How Humans Actually Search Documents
When you want to find something in a textbook, you do not read every page from the beginning. You open the table of contents, find the right chapter, look at the sections inside it, and go directly to the one you need.
This is hierarchical search. You navigate a tree structure, making decisions at each level about which branch to follow. The table of contents is your index. Your brain is the reasoning engine that picks the right path.
PageIndex works the same way. You give it a document, it builds a tree where each branch is a section and each leaf is the actual text, and then when you ask it a question, an LLM navigates that tree level by level to find the right answer.

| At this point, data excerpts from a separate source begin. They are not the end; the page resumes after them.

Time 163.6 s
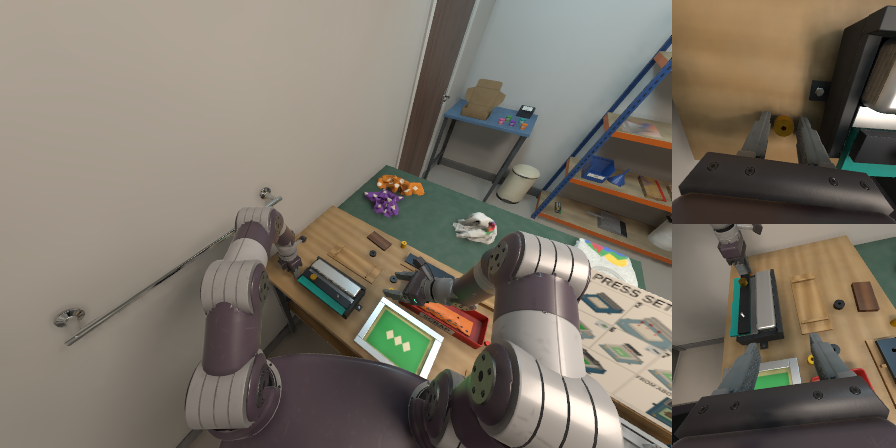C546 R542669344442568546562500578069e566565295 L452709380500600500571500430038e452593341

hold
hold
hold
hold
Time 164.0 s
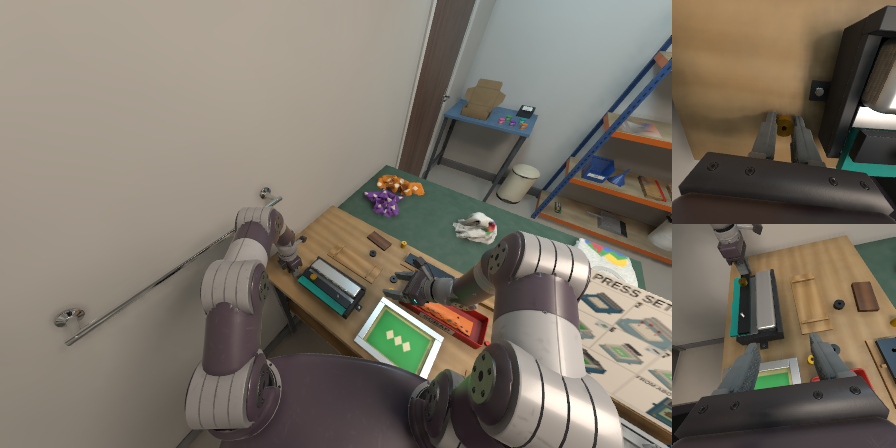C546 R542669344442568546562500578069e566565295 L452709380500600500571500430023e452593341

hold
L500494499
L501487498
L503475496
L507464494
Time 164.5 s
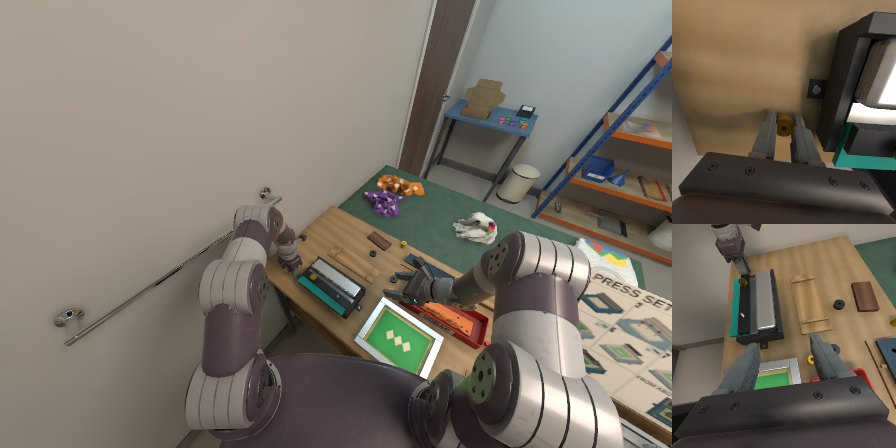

No embeddings. No similarity search. Just an LLM reasoning through a hierarchy, the same way you would flip through a well-organized manual.
The Architecture
The system has two phases: index time (runs once per document) and query time (runs per question).
Index Time:
Document → LLM Segmentation → Hierarchical Tree → LLM Summarization → JSON Index
- The document goes to an LLM that splits it into top-level sections
- Long sections get split recursively into subsections
- Each node gets an LLM-generated summary, built bottom-up
- The tree is serialized to JSON for reuse
Query Time:
Question → Load Index → Tree Navigation (LLM picks branches) → Leaf Content → LLM Answer
- Load the pre-built tree from JSON
- Start at root, show the LLM all children’s summaries
- LLM picks the most relevant child
- Repeat until reaching a leaf node
- Pass leaf content + question to LLM for final answer
The key insight: summaries at each level let the LLM make informed routing decisions without reading the full text. A root summary of “Document covers returns, shipping options, and account setup” tells the LLM immediately which branch to take for a shipping question.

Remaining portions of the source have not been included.